I was given this book by my boss because he felt that my communication style was too abrupt and that I needed to improve my listening and empathy skills. Well, that’s what I think he was trying to tell me – I wasn’t really paying attention because I tend to filter out a lot of information that I consider waffle.

This is not just a business book, and not just about business conversations. You can use the material to help you with personal relationships as well. It is full of examples and practical things you can do in lots of situations. It starts by building up a few examples of what crucial conversations are, and the history leading up to the authors developing their theory. The book has so much information that you won’t be able to absorb all of it if you read it just once, so I have found it good to have at hand just to flick through every now and then when I have the chance.

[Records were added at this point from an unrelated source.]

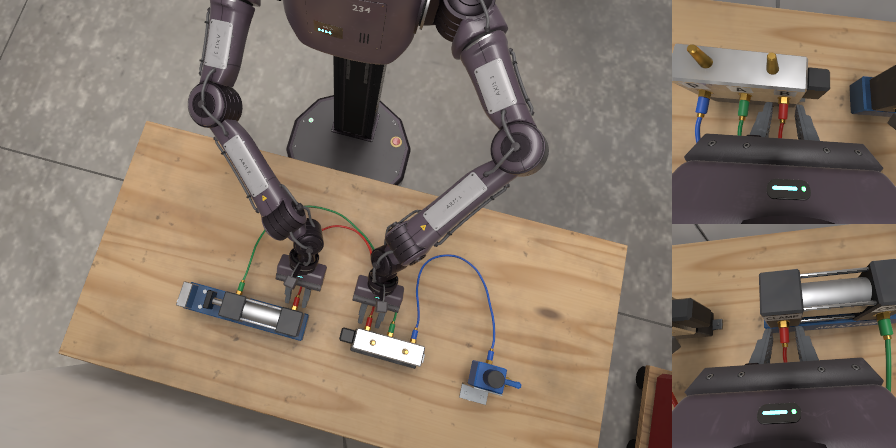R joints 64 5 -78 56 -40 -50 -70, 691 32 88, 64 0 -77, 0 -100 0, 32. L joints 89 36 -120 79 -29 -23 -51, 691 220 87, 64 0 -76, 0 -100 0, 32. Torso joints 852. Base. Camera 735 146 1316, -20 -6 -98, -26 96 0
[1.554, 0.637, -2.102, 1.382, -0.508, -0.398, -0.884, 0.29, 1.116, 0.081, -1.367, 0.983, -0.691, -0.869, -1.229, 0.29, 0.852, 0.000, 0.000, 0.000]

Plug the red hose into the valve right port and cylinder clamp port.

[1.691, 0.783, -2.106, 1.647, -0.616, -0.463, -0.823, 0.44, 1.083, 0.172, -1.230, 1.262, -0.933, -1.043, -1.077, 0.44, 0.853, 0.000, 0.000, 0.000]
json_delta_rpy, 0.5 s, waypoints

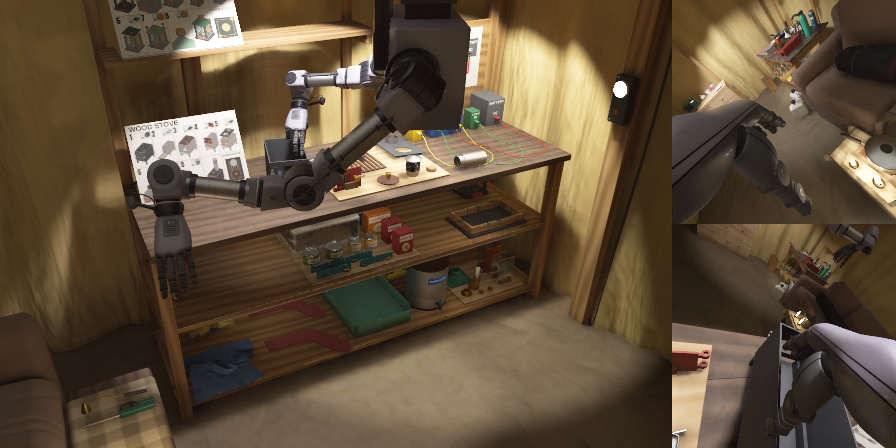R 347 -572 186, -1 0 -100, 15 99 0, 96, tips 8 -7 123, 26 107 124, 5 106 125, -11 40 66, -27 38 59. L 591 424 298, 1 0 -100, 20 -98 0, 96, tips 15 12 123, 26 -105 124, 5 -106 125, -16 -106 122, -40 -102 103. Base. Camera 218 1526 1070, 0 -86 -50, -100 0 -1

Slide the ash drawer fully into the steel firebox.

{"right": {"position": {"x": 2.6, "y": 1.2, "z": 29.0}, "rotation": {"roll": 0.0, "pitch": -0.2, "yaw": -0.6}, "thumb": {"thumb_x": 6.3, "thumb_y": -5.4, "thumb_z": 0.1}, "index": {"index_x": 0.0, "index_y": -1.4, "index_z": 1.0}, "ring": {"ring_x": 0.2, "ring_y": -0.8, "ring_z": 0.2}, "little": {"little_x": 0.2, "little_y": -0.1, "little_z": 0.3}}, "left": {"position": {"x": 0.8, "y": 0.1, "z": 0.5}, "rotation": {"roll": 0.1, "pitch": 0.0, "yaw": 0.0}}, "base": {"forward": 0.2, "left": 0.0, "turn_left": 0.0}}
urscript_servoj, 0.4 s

The book deals a lot with the emotional side of conversations, in that words do really hurt regardless of the situation. Each party in a conversation may believe they have been slighted, and that the other is at fault. This book helps you understand how to take a calm step back and re-assess the situation, before trying to continue, or not continue if the situation is too volatile.

The book concludes with three chapters about putting it all together, when it’s too hard to have a conversation and moving forward. I found the yes, but chapter quite good as there were quite a few examples there.

And as always, I guess I have to mention the things I didn’t like about the book. I found it lacking a bit of depth in the theory side. It was more like a series of techniques that worked, but no real explanation of why they work. If I want to understand how to have a crucial conversation, I want to be able to base it on some bedrock. That said, the theory may well be there and the authors might have that grounding themselves, but I didn’t feel it when reading the book.

Maybe I just read it too fast. Then again, I tend to filter out more than I should if I think it’s too much waffle.